Just got back from the national convention of my type
club (insert glowing comments about beautiful planes,
wonderful people, fun activities, helpful FBO here)

So here's a topic related to Jay's thread "Scary". At
the membership meeting, the club's Safety Director rightly
pointed out something many here have commented on: every
GA accident is "news" these days, and if we want to keep
flying (and keep being able to buy insurance) we pilots,
as a group, need to lower the accident rate.

So how? I have a great deal of respect for this man. He's
a stand-up guy, a pilot with breadth and depth of experience,
and a long-time CFI. But his "solution" is to have a one-day
course, associated with the National Convention, in which
pilots pay a hefty fee ($100-$200) for 'recurrant training'
done by "national names".

Call me a skeptic, but I feel this goes along with WINGS
seminars: it's 'preaching to the choir', to a large extent.
Maybe 10 or at most, 20% of the membership makes it to the
conventions. The ones who would pay to take this course
are, like the pilots who show up at the WINGS seminars,
those who have already made a mental committment to recurrant
training and who, if every safety seminar in the country
became extinct, would "roll their own" out of books and magazines
and discussions with pilots and CFIs they respect.

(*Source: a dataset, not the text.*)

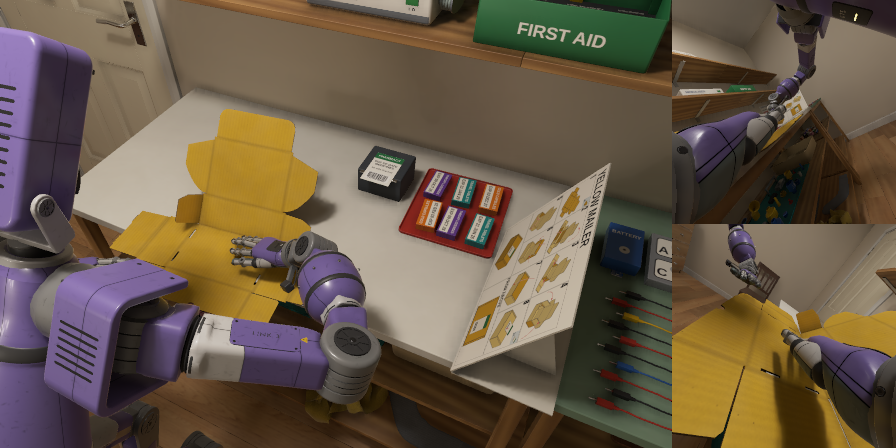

Most of the pilots who are taking off without proper respect
for DA or flying into ice/tstorms/IMC or buzzing their buddy's
house, I think, aren't coming to these things. Maybe I'm wrong?
Maybe they come, and think "oh, well, only ignorant low-hours
pilots have trouble when they try to run cows around with their
plane, I'm a super-skilled high-time pilot so *I* can do it just
fine" (insert analogous phrase about other activities)?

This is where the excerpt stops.